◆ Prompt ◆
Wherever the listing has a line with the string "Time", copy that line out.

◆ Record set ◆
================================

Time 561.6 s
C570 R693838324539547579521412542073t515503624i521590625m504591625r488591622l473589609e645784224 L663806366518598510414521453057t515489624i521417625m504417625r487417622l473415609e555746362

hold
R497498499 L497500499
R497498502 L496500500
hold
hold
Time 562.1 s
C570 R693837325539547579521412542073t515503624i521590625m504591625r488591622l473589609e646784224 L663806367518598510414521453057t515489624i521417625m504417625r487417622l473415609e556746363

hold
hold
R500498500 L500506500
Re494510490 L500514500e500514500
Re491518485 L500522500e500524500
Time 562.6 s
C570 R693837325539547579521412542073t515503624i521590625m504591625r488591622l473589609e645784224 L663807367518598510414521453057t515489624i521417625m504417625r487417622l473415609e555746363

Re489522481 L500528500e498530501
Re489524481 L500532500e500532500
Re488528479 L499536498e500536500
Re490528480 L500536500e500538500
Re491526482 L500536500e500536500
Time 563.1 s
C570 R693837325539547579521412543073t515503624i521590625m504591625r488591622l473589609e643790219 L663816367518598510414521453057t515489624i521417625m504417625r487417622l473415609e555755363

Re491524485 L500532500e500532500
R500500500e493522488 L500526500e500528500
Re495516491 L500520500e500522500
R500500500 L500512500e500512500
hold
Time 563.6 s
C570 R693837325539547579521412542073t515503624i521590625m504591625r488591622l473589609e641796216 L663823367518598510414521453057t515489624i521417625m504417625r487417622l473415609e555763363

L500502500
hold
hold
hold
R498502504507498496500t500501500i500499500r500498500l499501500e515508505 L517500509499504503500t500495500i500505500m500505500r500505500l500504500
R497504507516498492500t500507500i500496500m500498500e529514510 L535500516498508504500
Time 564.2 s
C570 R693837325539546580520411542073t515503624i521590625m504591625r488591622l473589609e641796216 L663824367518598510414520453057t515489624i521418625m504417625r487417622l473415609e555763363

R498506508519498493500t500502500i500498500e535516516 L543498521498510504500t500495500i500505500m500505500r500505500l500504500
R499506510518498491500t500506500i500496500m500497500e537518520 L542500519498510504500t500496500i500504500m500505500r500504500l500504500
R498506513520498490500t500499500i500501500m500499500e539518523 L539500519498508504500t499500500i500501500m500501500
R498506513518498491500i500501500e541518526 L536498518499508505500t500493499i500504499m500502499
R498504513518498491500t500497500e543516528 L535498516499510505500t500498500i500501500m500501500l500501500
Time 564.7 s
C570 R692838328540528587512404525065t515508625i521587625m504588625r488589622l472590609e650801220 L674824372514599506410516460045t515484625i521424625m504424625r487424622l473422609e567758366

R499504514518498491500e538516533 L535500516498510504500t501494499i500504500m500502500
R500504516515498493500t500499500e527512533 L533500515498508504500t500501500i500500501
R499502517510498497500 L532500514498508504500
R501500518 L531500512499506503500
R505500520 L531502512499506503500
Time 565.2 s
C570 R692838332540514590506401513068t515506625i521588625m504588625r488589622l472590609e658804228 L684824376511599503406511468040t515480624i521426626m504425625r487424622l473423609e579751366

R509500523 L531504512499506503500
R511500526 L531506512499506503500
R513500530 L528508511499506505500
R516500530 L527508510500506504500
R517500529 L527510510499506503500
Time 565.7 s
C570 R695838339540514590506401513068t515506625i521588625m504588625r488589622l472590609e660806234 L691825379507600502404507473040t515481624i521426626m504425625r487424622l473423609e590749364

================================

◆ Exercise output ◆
Time 561.6 s
Time 562.1 s
Time 562.6 s
Time 563.1 s
Time 563.6 s
Time 564.2 s
Time 564.7 s
Time 565.2 s
Time 565.7 s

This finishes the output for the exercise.